Logs deserve to be a first-class data source

There is a category boundary in the modern data stack that is past its expiry date. On one side: structured data, analytics, BI, "talk to your data" agents. On the other: observability, logs, traces, "how is the system behaving". The two categories share customers, share questions, and share tooling underneath — but the tools sold to the two sides have stayed stubbornly separate.

That separation is now actively hurting the business questions the analytics side is trying to answer.

The question that crosses the line

Try asking any one of the major data agents this:

"Compare orders placed in the last 5 days vs the 9 days before that, and check the checkout-service logs for any failure spike in the same windows."

Snowflake Cortex will compare the orders. It cannot reach the logs. Databricks Genie will compare the orders. It cannot reach the logs unless you have already ingested them into a Delta table, which most enterprises haven't. Fabric Copilot will compare the orders. The logs live in Application Insights, which is a different product surface.

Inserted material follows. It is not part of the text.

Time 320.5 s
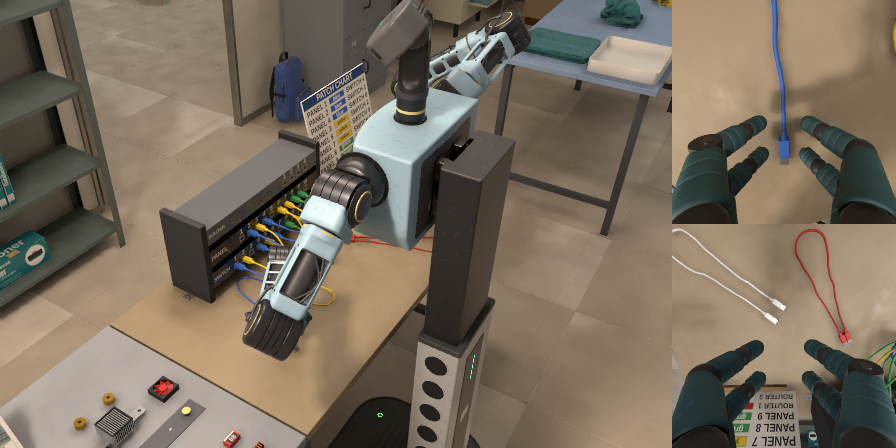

And yet that question is the most common variety of executive question we see in real engagements. The number moved. Why? The answer is rarely "demand dropped". The answer is almost always "the payment gateway is returning more timeouts" or "the search service was returning empty results all weekend" or "the email-verification step started bouncing 30% of new signups". Those answers live in the application log.

Why the wall exists

The observability vendors built large, valuable companies around the idea that logs are a different kind of data. They use a different storage engine (Lucene-based or columnar-on-blob), a different query language (KQL, SPL, ES DSL), a different UI, and a different pricing model (ingest GB-day instead of compute hours).

The analytics vendors built equally large companies around the idea that the warehouse is the centre of gravity. Their tools are designed around tables with schemas, not around streams of semi-structured events.

Both are right within their domain. The wall between them is what's wrong — specifically, the wall is wrong inside the questions a business actually asks. No CFO has ever asked a question that fit neatly inside one category.

What "logs as a first-class source" actually means

Five concrete things have to be true for log data to feel like a real participant in the analytics stack, not a side-quest:

The query language is shared, or the abstraction layer hides the difference. The analyst should not have to learn KQL to ask "how many errors yesterday".
Logs JOIN with warehouse tables. The error count by service has to be joinable with the orders table by time bucket, and the user_email field in the log has to JOIN with the customers table.
Schema is inferred, not pre-declared. Application logs evolve constantly. The data layer has to handle a new field showing up next week without a migration.
Time is a first-class dimension. Most useful log questions are "per X over time Y". The query engine needs date_histogram-style aggregation natively.
Cost scales with use, not ingest. The economics of log analytics fall apart if you have to pay to ingest every event before you know whether you'll want to query it.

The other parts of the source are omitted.